А Чудик тут же стал медленно подниматься, и я подумал, что он похож на оживающий труп из фантастического фильма. Когда он уселся, я подошел поближе:

— Ты бы хоть поздоровался, что ли.

Молчание.

— Ты не бойся, здесь тебя никто не обидит. Как тебя зовут?

Никакой реакции.

— Слушай, парень, ты говорить-то умеешь? — Я почувствовал, что начинает вылезать Крокодил.

— Парень, ты меня слышишь? — заорал я ему в ухо и встряхнул его руку. Она была вялая, неживая, но, когда я ее отпустил, она медленно отползла на исходную позицию, на колено.

— Оставь его, он тебя не услышит, — подал голос Философ.

Я оглянулся — он сидел на своей койке тоже в позе «лотоса».

— Послушай, — подсел я к нему, — я начинаю здесь чувствовать себя лишним. Ты не боишься, что это, — я кивнул на Чудика, — заразное?

— Нужно дать ему время освоиться, — после паузы произнес Философ. — Я сел в «лотос», чтобы он чувствовал себя естественнее.

Я пожал плечами, взял его газету и улегся читать.

Они просидели так до обеда. Когда привезли пищу, выяснилось, что Чудик сам есть не умеет или не хочет, но, если кормить с ложки, глотает. Правда, съел он всего несколько ложек, а затем перестал открывать рот и плотно сжал зубы.

— Ничего, для поддержания жизни хватит, — не очень уверенно объявил Философ.

Только к вечеру мы настолько освоились с Чудиком, что перестали разговаривать шепотом. Отчаявшись в попытках вступить с ним в контакт, Философ заметно помрачнел.

— Странно, странно, — бормотал он, — не нравится мне все это.

— Мне тоже не нравится. Ну и что? — пробурчал я угрюмо, не желая выслушивать его причитания.

Но он не унимался:

— Ты где-нибудь видел такую улыбку?

— Не знаю… может быть, на картинках… или в кино. Из Индии что-то?

— Правильно, но не только из Индии. — Философ начал разглагольствовать лекторским тоном. — Это улыбка египетских жрецов Среднего царства, или так называемая архаическая улыбка античной скульптуры, или, как ты верно подметил, улыбка Будды. Это улыбка Достигшего совершенства, готового к слиянию с Абсолютом. Понимаешь, о чем я? От таких людей исходит огромная духовная сила и беспредельный покой. А здесь ни того ни другого. Что-то совсем иное. Улыбка — посторонний симптом. По-моему, перед нами жертва насилия, очень изощренного насилия. Ты ведь сыщик, неужели твое чутье тебе ничего не подсказывает?

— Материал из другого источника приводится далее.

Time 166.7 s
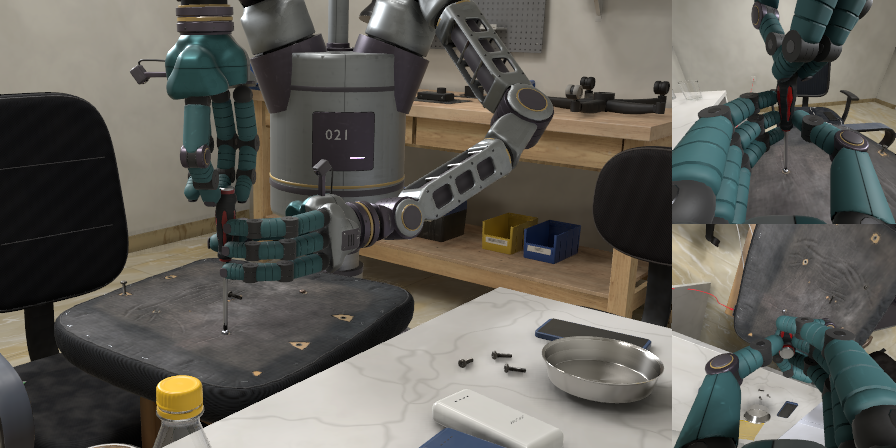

— Не лез бы ты не в свое дело. Фантазия у тебя разыгралась. Он псих, сумасшедший, с ним может быть что угодно. Нормальные сюда не попадают.

Он обиделся и улегся на койку, а я отошел к окну и принялся усмирять Крокодила, который вылез исподтишка, нахамил и теперь был явно готов хамить дальше.

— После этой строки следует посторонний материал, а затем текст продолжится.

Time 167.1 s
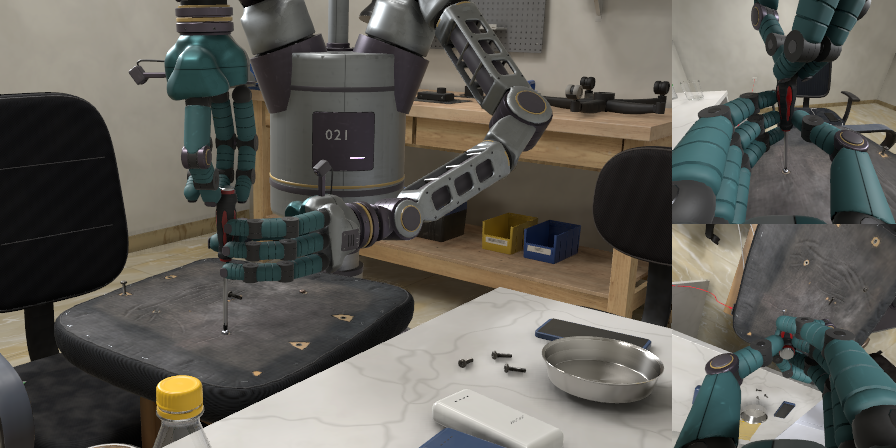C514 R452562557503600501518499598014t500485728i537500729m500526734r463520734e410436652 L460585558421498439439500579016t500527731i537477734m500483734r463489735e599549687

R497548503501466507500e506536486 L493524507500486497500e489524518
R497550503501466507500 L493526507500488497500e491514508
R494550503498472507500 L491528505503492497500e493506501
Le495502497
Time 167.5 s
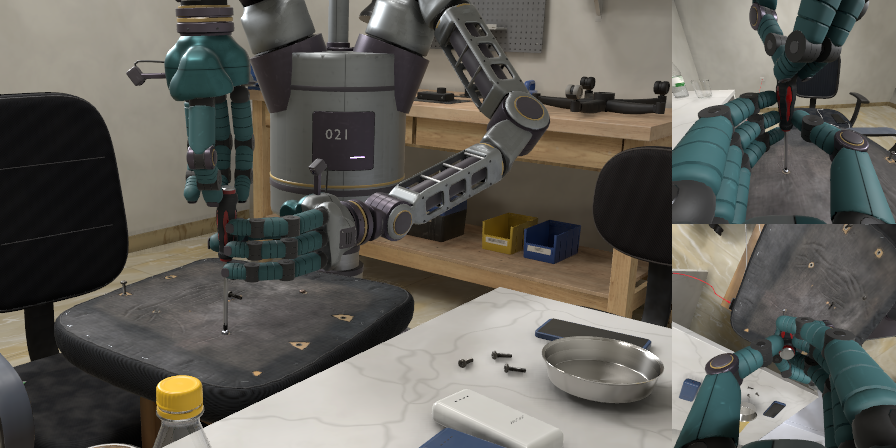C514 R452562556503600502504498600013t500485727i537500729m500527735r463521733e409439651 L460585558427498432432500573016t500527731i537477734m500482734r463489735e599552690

— Поздно уже, давай спать. А то попадет нам обоим, — сказал я примирительно.

Долго пролежать Философ не смог. Он вскочил и начал ходить из угла в угол, бормоча:

— Нехорошо, ох как нехорошо…

Внезапно он прервал свой маршрут по диагонали комнаты, подошел к сидящему Чудику и с минуту рассматривал его, как статую в музее. Затем сделал шаг к нему и взял его за руку.

— Подойди сюда, Сыщик. Ты ведь говорил, что учился на доктора.

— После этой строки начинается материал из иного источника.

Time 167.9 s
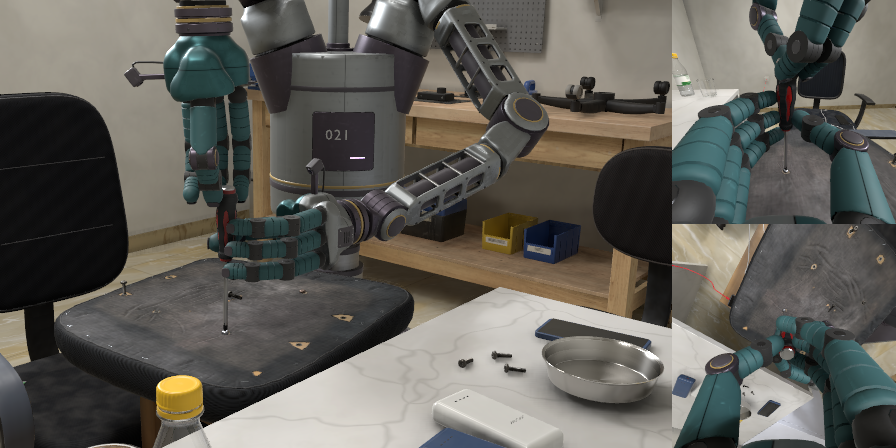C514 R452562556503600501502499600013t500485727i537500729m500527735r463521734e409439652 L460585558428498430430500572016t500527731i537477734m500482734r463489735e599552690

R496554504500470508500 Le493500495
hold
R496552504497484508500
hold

Рука Чудика оказалась холодной, и нащупать пульс я не мог.

Сначала мы нажимали кнопку звонка к ночному дежурному, а потом принялись барабанить в дверь.

Появилась заспанная Рыжая. Не переставая зевать, она попыталась найти пульс у Чудика, проснулась окончательно и побежала за дежурным врачом. Тот пришел, сонный, небритый и злой, брезгливо оглядел нас и притронулся двумя пальцами к руке Чудика. Постояв так с полминуты, кивком головы подозвал Рыжую и передал ей руку Чудика, как неодушевленный предмет:

— Считай.

Преодолев испуг, Рыжая начала считать, а он повернулся к нам:

— Вам что, пошутить захотелось или обострение у обоих сразу? Тогда назначим лечение.

Он был так раздражен, что дело могло кончиться серой. Поэтому мы не пытались спорить и, состроив покаянные физиономии, старались не шевелиться.

— Ну что? — обратился он к Рыжей.

— Сорок два, — пролепетала она.

— Что же прикажешь с тобой делать? Эти — больные, а ты?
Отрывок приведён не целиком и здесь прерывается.